AUCKLAND, New Zealand — The main attraction for spectators and television viewers at the America’s Cup will always be the AC75s, the sleek racing yachts that can fly above the water on hydrofoils at speeds as high as 60 miles an hour.
The event’s scene-stealer this week, though, may be the supporting actor that has been racing them: the helicopter filming the races between Emirates Team New Zealand and Italy’s Luna Rossa for international television broadcasts. Its nail-biting maneuvers, almost always at high speed and sometimes only a few feet above the water, have brought the sheen of a big-budget action movie to what can often be a relatively straightforward sprint.
To do its job correctly, the helicopter’s pilot often matches the speed of the AC75s, levitating just above the water as it tracks them for miles up and down the course. The helicopter also flies backward, sideways and on diagonals as needed, diving down and up around the yachts as they all glide just above the water. And it must do it all while avoiding spectator boats, the whitecaps below and, most important, the multimillion-dollar AC75s and their 87-foot masts.
“It is just normal to me,” said Tony Monk, the New Zealander at the helicopter’s controls this year. “I feel safer in the helicopter than I do in the car.”
Monk’s daredevil flying has surprised some spectators unfamiliar with just how the race video is captured. One spectator described Monk’s skills, admiringly, as “insane,” but others said watching the helicopter swirl around the action gave them a sense of foreboding. A few expressed concern that wind from the blades could interfere with the race.
There is precedent for that concern. During the 2017 America’s Cup in Bermuda, Jimmy Spithill, then guiding an American catamaran and this year the co-helmsman for the Italian team, blamed a defeat on a TV helicopter that “took all the wind away” when it flew above his team.
Monk, a New Zealander with about 40 years of flying experience, played down the risks, and the complaints. “Most people see a helicopter only flying forward,” he said. “They can go in any direction.”
He honed his skills avoiding trees and power lines as a crop duster before moving into film production, where his work has included capturing overhead scenes for the “Lord of the Rings” series. When his helicopter is not chasing sailboat races, it leads a much quieter life: flying charters, shooting aerial video and ferrying clients to lunches, golf courses and heli-fishing trips.
During an America’s Cup race, the amount of information Monk must track while in the air is substantial, and constantly changing. His flying must remain within the safety guidelines of the model of helicopter he uses. He cannot fly into the airspace of the other TV helicopter overhead, which provides the wider image — often overlaid with graphics — that allows viewers to track the boats on a course marked up like a football field. (That video is shot by Monk’s son, Blair.)
Monk also must stay a set distance — at least 500 feet — from any spectator boats and populated areas.

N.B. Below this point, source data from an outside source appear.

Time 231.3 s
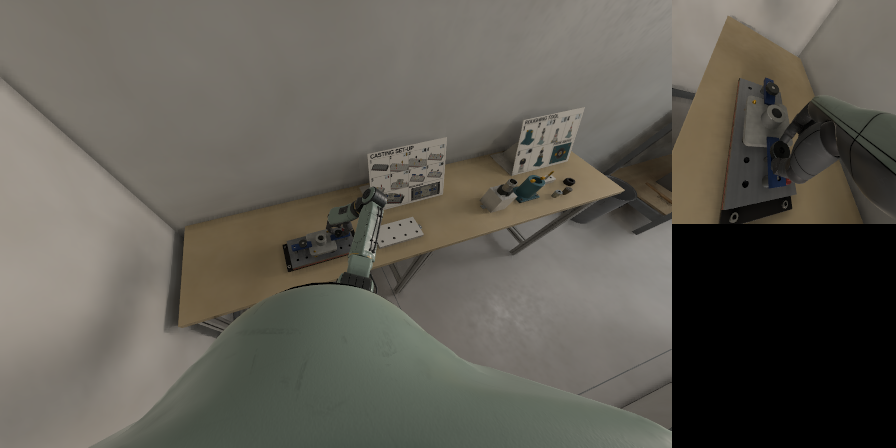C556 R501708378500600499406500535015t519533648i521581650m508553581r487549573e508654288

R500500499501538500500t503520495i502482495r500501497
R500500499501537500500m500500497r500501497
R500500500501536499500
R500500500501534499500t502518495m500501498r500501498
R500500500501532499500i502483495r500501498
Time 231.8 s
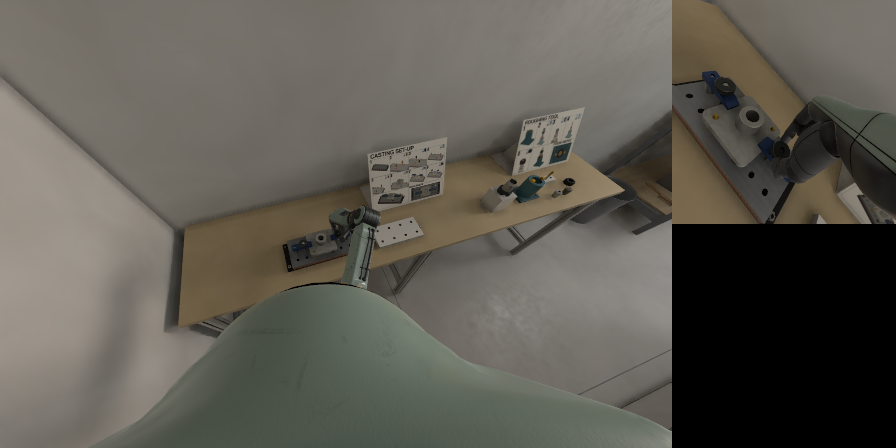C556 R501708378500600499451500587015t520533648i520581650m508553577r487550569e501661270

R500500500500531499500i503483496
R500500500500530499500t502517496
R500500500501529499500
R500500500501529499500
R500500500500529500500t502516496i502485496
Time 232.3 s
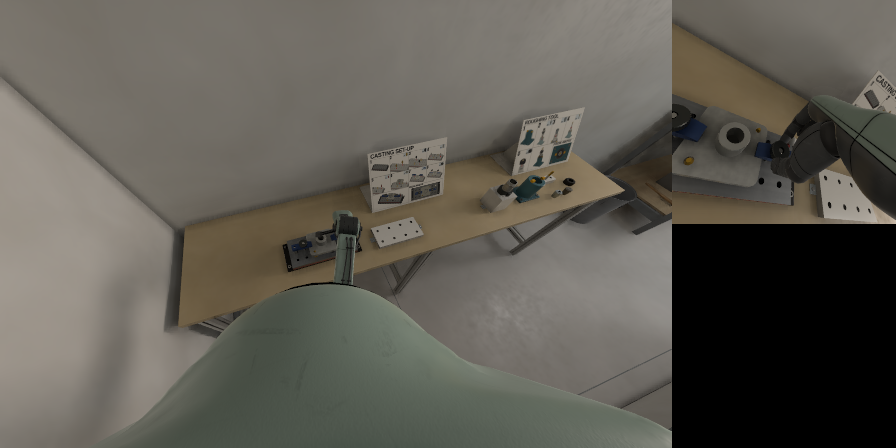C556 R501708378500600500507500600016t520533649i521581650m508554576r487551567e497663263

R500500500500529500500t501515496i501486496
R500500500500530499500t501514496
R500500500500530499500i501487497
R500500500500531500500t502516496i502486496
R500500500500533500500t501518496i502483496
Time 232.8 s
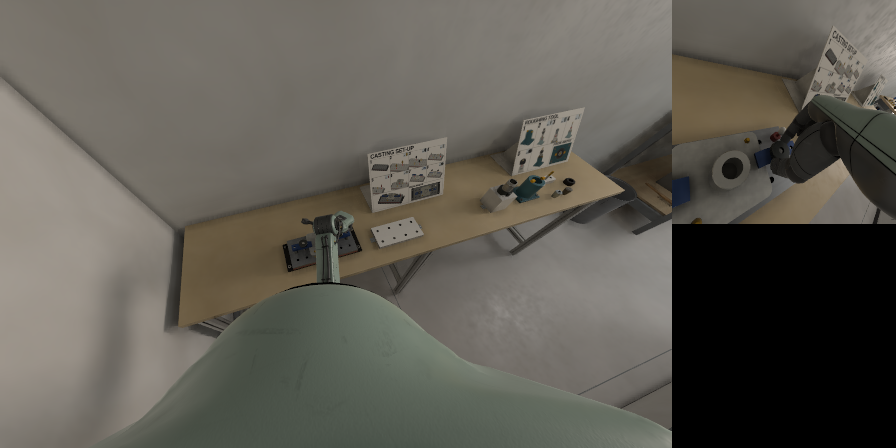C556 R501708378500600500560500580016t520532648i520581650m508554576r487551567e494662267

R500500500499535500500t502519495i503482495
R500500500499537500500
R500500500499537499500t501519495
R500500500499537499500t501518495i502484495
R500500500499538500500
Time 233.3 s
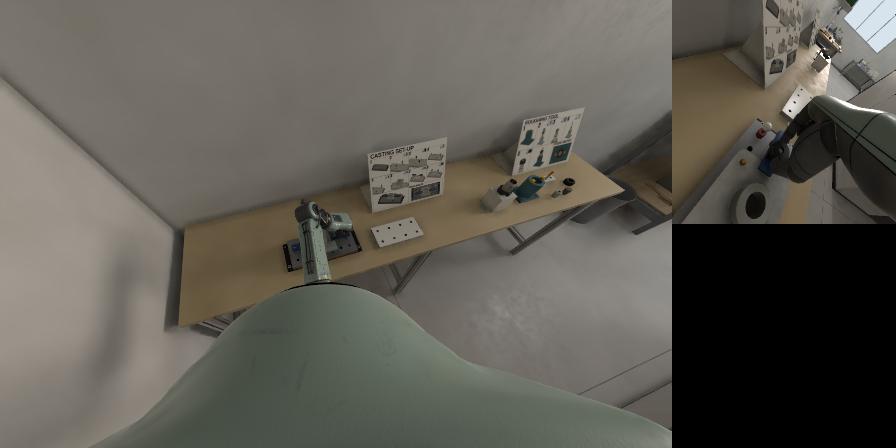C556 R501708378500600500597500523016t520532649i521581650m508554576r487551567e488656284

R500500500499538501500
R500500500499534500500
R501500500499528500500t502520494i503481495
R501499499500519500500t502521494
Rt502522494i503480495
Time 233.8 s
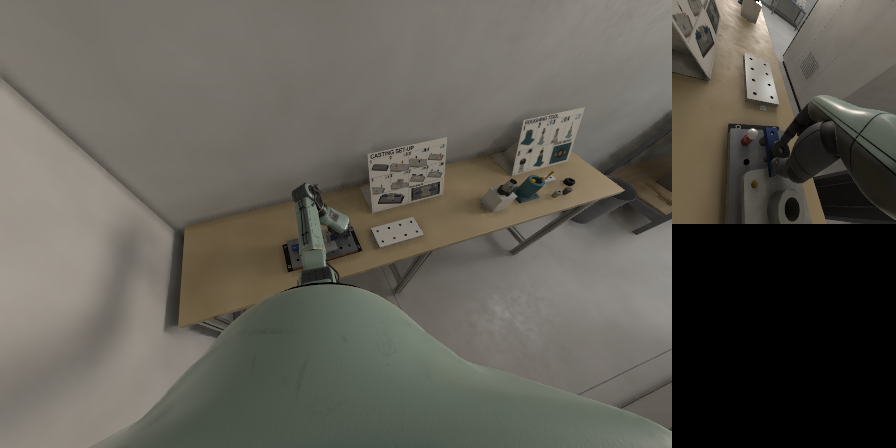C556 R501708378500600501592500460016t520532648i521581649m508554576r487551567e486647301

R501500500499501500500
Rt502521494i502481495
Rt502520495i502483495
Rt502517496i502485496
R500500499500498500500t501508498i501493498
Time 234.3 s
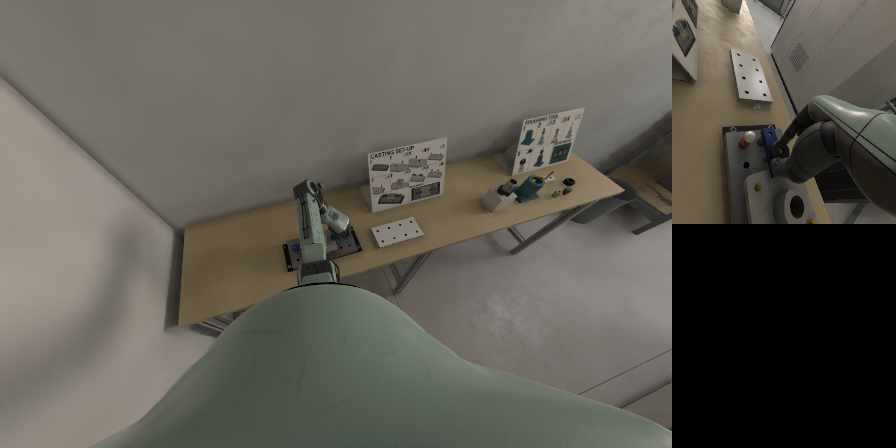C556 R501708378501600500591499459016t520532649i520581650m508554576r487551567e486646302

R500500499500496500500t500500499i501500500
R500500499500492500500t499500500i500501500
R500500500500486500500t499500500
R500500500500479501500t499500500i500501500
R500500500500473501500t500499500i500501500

The figure is closer than the usual 1,000 feet, and to venture inside it Monk and race officials required special permission from the Civil Aviation Authority of New Zealand.
And then there is the downwash, or wind generated by the blades, which is a unique problem when filming a sailing race since the pilot must avoid interfering in the competition in any way. A windy day means downwash is dispersed much faster than on a calm day, and that allows the helicopter to fly closer to the AC75s, Monk said. And if the boats are headed upwind, Monk can get closer if he flies behind them than if he flies in front. “You’re always conscious of the wind direction,” he said.
“At times we have to lift up very rapidly because of where the boats are coming through the marks,” said Monk, whose flying is guided by his ability to visualize what the onboard camera operator is seeing through the lens attached to the bottom of the helicopter, all while also taking orders over the radio from the TV director. (There is also a still photographer on board, sitting by an open door, and a spotter who acts as a second set of eyes for Monk.)
Why helicopters? Drones were originally considered for the job but were quickly scrapped as the weight of the camera equipment added up. “Pretty quickly you end up in the position of having a drone the size of a dining table up there,” said Leon Sefton, director of production for the America’s Cup.
Besides, Sefton and his team prefer Monk as their living, breathing eye in the sky. Since Monk is right there, Sefton said, he has a spatial awareness that a drone pilot working remotely would not.
“The race yachts can sometimes do what seems to us to be unpredictable things,” he said.